Цена подобных умолчаний и непроговоренностей вскрылась позже, уже в 1990-е годы. Если говорить об идеях, ситуация разрешенных свобод «сверху» при отсутствии сколько-нибудь серьезных интеллектуальных заделов «снизу» обернулась скандальным и еще не закончившимся на нынешний день провалом идей и символов модернизации России даже в их донельзя упрощенном, «газетном» либерально-демократическом изложении, а далее – все более явным нарастанием массового цинизма, с одной стороны, и столь же расхожего фундаментализма, ксенофобии, с другой (если это вообще две разные стороны!). Для литературоведения, сколь-нибудь озабоченного общими проблемами, 1990-е годы стали временем ускоренного освоения «вдогон» модных вчера концептуальных новинок, а потому – при тех же тенденциях к разложению вплоть до самых «основ» – временем продолжающейся по сей день и даже усиливающейся теоретической неопределенности. Актуальная же критика за 1990-е годы попросту провалилась, оказавшись не готовой работать на разноголосом материале модерной, тем более постмодерной словесности и выродившись в условиях книгоиздательского бума до чисто информационной аннотации или явно заказного пиарства.

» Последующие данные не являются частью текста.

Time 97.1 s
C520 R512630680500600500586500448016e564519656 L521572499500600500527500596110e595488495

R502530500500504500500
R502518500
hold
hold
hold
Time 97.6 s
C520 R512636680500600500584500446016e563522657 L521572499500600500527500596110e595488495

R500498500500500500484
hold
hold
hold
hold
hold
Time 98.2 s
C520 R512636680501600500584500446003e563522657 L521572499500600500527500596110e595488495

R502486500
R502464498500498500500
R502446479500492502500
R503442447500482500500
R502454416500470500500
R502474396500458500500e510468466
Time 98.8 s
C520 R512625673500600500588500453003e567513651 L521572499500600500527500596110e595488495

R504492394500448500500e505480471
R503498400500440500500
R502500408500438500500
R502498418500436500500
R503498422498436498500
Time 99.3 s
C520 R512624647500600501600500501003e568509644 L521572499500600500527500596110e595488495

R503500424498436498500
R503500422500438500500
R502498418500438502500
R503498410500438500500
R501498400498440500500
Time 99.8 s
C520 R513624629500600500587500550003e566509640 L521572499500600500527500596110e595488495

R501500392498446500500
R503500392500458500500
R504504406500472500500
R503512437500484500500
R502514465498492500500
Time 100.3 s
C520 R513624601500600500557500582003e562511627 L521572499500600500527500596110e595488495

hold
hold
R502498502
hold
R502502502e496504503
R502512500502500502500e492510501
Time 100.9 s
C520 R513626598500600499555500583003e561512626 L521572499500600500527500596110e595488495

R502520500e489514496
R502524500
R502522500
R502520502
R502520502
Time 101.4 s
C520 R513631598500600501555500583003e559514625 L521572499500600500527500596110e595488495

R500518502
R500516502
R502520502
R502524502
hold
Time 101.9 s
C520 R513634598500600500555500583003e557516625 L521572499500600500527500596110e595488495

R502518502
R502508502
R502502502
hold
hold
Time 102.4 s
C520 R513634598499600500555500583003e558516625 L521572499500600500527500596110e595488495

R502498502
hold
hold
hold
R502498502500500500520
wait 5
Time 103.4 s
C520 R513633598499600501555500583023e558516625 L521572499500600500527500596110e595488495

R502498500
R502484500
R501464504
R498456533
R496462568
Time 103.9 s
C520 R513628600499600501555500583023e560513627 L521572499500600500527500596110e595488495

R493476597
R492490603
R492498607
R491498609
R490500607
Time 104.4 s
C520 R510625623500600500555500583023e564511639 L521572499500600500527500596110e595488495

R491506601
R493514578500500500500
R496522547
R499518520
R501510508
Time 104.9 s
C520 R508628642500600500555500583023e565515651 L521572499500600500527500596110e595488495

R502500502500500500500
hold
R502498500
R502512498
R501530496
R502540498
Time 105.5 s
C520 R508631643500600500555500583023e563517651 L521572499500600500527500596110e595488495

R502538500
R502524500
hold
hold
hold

К числу советских недоговоренностей 1960–1980-х годов я бы отнес и судьбу левых идей в современных и постсовременных, но задержавшихся в досовременной архаике обществах, вроде российского, латиноамериканских либо африканских. Именно в подобной интеллектуально не проясненной, двусмысленной ситуации леворадикальные начинания среди пишущих, точечно возникающие сегодня в постсоветской России то здесь, то там, проходят без сколько-нибудь профессионального, вдумчивого и ответственного их разбора. В этом плане добавлю, что посреди единственного нашего с Самарием Израилевичем большого разговора на целый вечер, когда он пригласил меня к себе домой (до этого мы несколько лет с чуть ли не еженедельной частотой встречались в Гослите, работая над книгой «Поэзия Франции. Век XIX», я оказался редактором переводов в этом очень дорогом Великовскому-составителю издательском замысле[164]), он, ближе к концу, вдруг заговорил о теме, которой хотел бы, после работ о «левом соблазне» французских интеллектуалов, всерьез и вплотную заняться в ближайшем будущем. Речь шла о «ренегатах» левой идеи во Франции, с московских процессов 1930-х и вплоть до конца 1960-х годов болезненно пересматривавших свое отношение к коммунизму вообще и его советскому варианту в частности. Если правильно помню обстоятельства встречи, события середины и второй половины 1980-х тогда еще не развернулись и даже не предощущались. Да и мы, припозднившись, тоже только начали разминать тогдашний разговор…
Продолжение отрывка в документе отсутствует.